Le 20/07/2012 dans Actualités
Spécial “réforme de l'État”

Halte au court-termisme !

© Vincent Baillais

© Vincent Baillais

Que l'État garde sa vision à long terme. Telle est la deuxième proposition de la série d'Acteurs publics sur les 20 mesures urgentes à mettre en œuvre pour revigorer le fonctionnement de la sphère publique. Pour la commenter : Jean-Hervé Lorenzi (photo), président du Cercle des économistes.

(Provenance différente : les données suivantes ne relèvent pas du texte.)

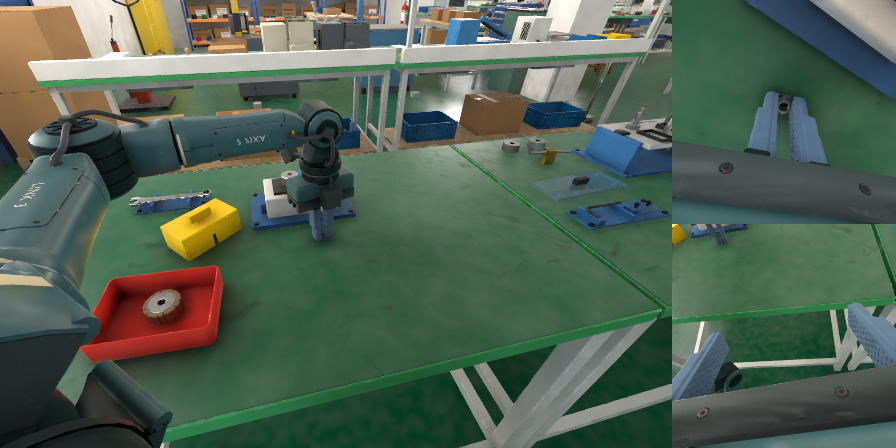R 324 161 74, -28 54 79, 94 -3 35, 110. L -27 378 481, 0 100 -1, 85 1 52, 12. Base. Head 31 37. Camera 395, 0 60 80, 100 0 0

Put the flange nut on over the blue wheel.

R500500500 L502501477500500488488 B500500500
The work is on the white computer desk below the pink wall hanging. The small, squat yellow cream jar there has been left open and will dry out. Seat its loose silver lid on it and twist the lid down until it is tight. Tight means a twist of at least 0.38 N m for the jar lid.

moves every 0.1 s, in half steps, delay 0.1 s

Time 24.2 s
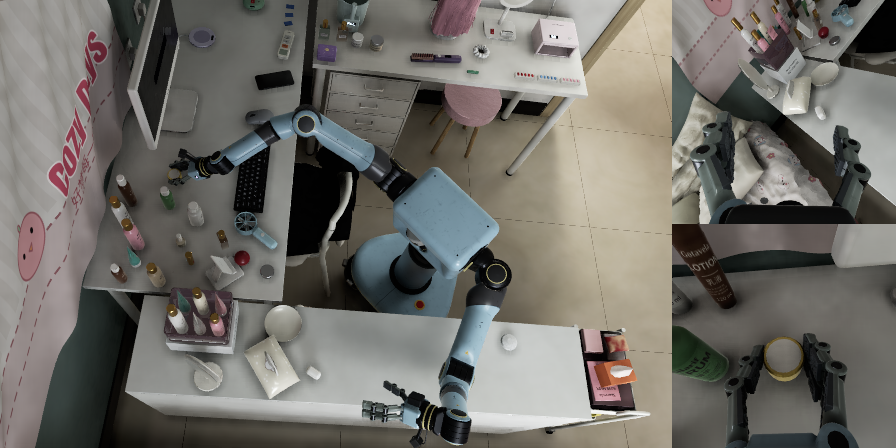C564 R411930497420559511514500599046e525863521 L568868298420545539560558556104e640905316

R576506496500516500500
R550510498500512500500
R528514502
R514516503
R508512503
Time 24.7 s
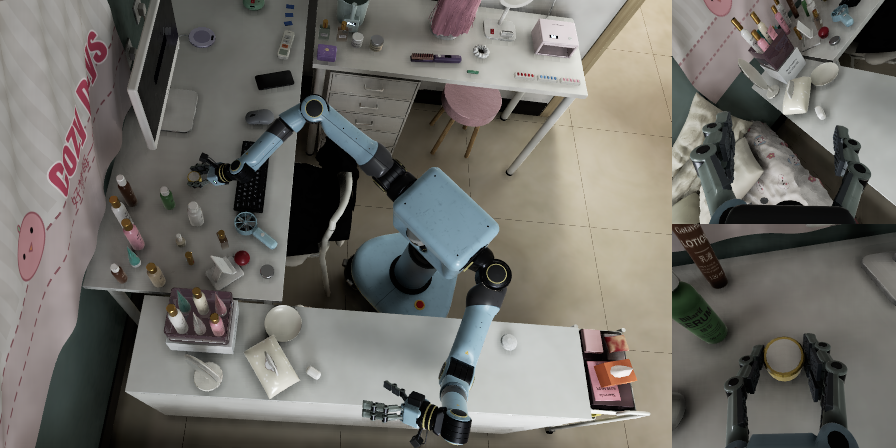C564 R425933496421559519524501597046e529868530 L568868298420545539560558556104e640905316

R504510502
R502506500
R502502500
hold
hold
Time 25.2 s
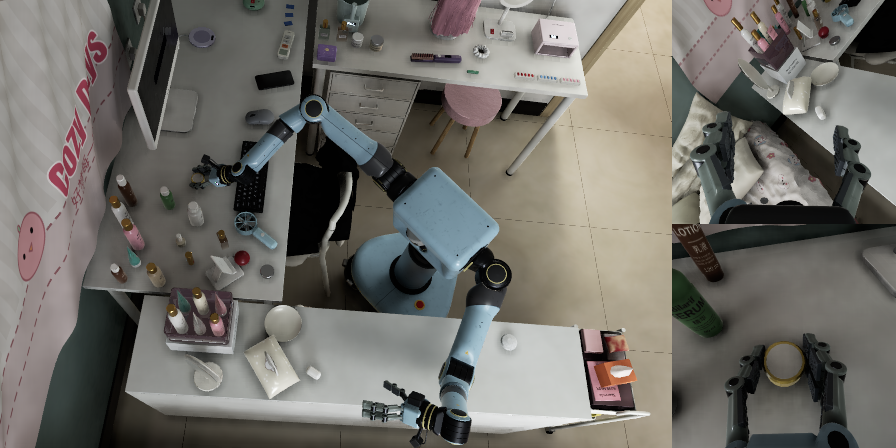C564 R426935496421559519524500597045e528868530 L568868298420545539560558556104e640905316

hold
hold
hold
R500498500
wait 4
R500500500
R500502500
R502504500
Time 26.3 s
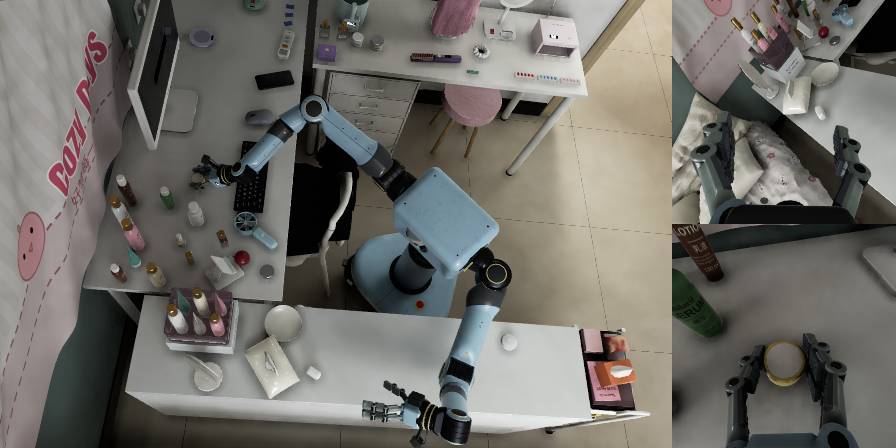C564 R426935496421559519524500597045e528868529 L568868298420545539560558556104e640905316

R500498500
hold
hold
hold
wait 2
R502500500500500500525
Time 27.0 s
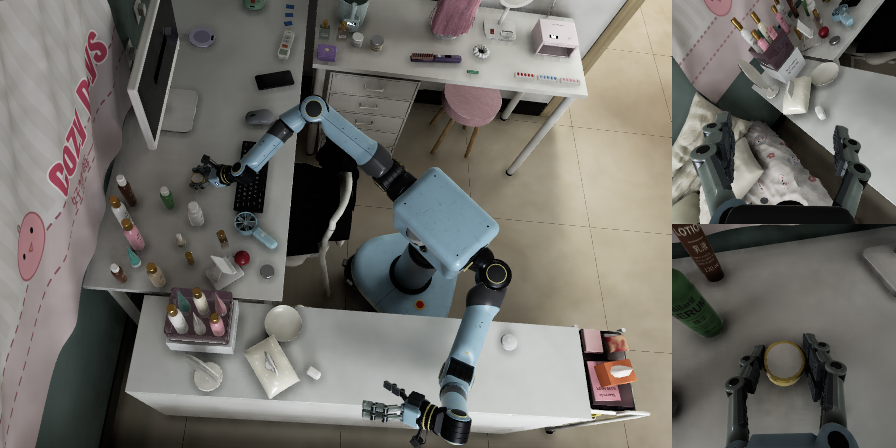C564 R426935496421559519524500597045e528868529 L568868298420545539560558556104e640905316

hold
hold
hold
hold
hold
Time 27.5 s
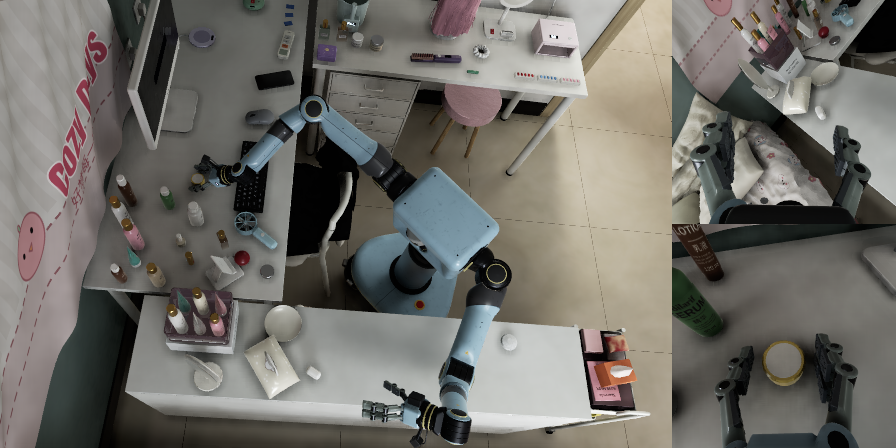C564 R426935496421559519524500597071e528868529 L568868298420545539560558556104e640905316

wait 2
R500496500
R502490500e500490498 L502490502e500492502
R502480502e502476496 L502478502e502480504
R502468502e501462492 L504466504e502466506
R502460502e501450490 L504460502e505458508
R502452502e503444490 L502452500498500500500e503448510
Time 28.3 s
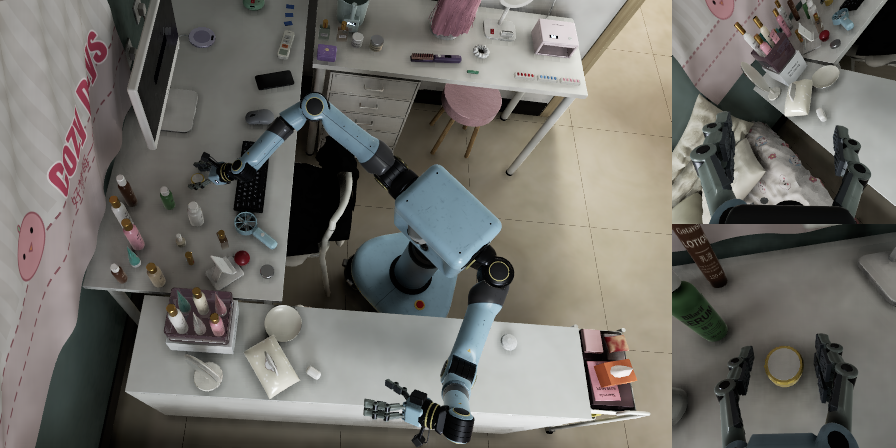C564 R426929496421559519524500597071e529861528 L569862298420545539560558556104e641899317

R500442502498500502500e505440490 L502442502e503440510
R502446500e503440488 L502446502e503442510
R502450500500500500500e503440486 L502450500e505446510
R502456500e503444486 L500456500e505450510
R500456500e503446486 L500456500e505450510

“Je suis inquiet lorsque l’État perd sa capacité à avoir une vision de long terme.” Voilà ce que confiait en mai Jean-Louis Beffa, président d’honneur de Saint-Gobain et proche de la nouvelle majorité, à Acteurs publics. Soumis à la pression médiatique, les responsables politiques travaillent de plus en plus souvent dans l’urgence et l’horizon d’action des administrations s’en ressent. L’un des effets les plus visibles de cette politique de l’immédiateté est la multiplication des textes de loi. La sécurité, à elle seule, a vu 8 lois votées en dix ans au rythme des faits divers qui ont secoué l’opinion. Il est temps de mettre un terme à cette “inflation législative” qui alourdit le fonctionnement de l’État et paralyse l’action publique.

Sortir de ce piège est à la fois simple sur le papier et très compliqué dans la pratique. Le temps politique ne peut s’affranchir totalement du temps médiatique et les politiques, qu’ils soient ministres ou élus locaux, veulent des résultats rapides et médiatisés. Quelques règles pourraient toutefois limiter les changements de pied incessants, par exemple via un durcissement des conditions de modification d’une loi votée au cours du même quinquennat ou en donnant un poids juridique plus contraignant aux études d’impact préalables aux annonces de réformes. Le lancement d’expérimentations locales pour “tester” certaines mesures avant de les étendre sur l’ensemble du territoire éviterait aussi les déconvenues. Mais par-delà ces dispositifs juridiques, inscrire les politiques publiques dans le long terme est avant tout affaire de volonté.

 

“Transformer l’épargne de court terme en épargne de long terme”
Jean-Hervé Lorenzi, président du Cercle des économistes

“Je suis persuadé que nous devons adopter des perspectives de long terme dans tous les sujets, notamment pour l’épargne. Ce thème, pourtant prioritaire, reste malheureusement assez absent des débats. À l’échelle mondiale, durant ces deux dernières décennies, l’épargne existante a été largement supérieure à l’investissement nécessaire à l’évolution de notre système productif. Or cette tendance va vraisemblablement s’inverser, tout simplement parce que l’augmentation de la consommation, dans les pays de l’OCDE, va limiter leur épargne et leurs besoins en infrastructures les conduiront à concentrer cette épargne disponible sur ce sujet. Par ailleurs, nous devons faire face à une réelle aversion pour l’épargne de long terme dans nos sociétés vieillissantes. En effet, le vieillissement fonctionne comme un obstacle psychologique à l’épargne de long terme.
L’un des enjeux majeurs de notre époque consiste à canaliser une épargne toujours aussi importante, mais qui est aujourd’hui essentiellement à moyen ou à court termes. Il nous faut pour cela dresser un tableau précis des besoins à venir. Il serait souhaitable que l’épargne de court terme soit naturellement transformée en épargne de long terme car elle est nécessaire à l’économie française en permettant de favoriser les investissements à long terme. L’environnement macroéconomique dans lequel nous évoluons est extrêmement complexe. Cependant, cela ne doit pas nous empêcher de nous rappeler que nous disposons d’atouts indéniables. Engageons-nous dans la recherche d’une garantie fiable de l’investissement de long terme !”

Les administrations concernées
- Le secrétariat général du gouvernement
- L’Assemblée nationale et le Sénat
- Le Conseil économique, social et environnemental

Ce qui existe déjà
Depuis septembre 2009, tout projet de loi déposé par le gouvernement au Parlement doit être accompagné d’une étude d’impact qui expose les objectifs, le coût et les effets attendus des mesures. Avantage : les administrations sont forcées de justifier leurs propositions avec des données précises. Défaut : les études d’impact sont trop souvent bâclées et partielles.